Adventures of Ideas by Alfred North Whitehead is a dense yet engaging book that takes the reader on a journey through man's psychology concerning the societies humanity went through.
My first takeaway focused on our conduct with each other. Whitehead lays out a path humanity traversed, starting with the Platonic and Aristotelian philosophy of man's sense of freedom. In ancient Greece and Rome, freedom was something to be earned, but today, individuals are born free. This transition of thought took over 2,000 years to develop and was both assisted and suppressed by theology and religious institutionalization. These forces played a role in bringing civility into lives by shifting power from that of force to one of persuasion.
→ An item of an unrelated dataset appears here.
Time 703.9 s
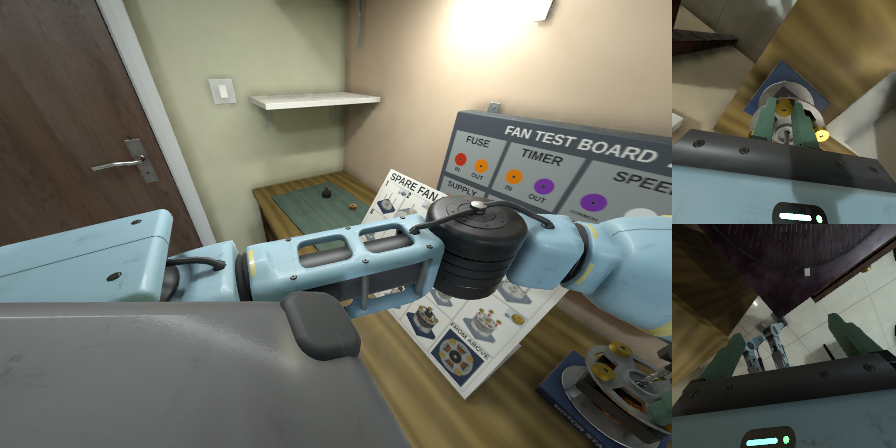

Whitehead also takes time to critique the scientific process. He again points back to Platonic philosophy. Plato considered the whole rather than subjects divided and suspended into studies divorced from context – a phenomenon we still observe today within academic institutions and specialist jobs. Consider that Whitehead also authored a book on Process Philosophy, a mode of thought that locates truth in the entirety of consciousness rather than in results based on objectivism. Western philosophy often places value on the present moment. In contrast, Process Philosophy, similar to certain Eastern religious thinking, suggests that the journey itself is the point.
The book concludes with the relationship between truth and beauty. The appearance of beauty alone is not true, nor is truth beautiful without its manifestation.
As I said, it's not an easy read, but like many other books on philosophy, it's a great source of food for thought.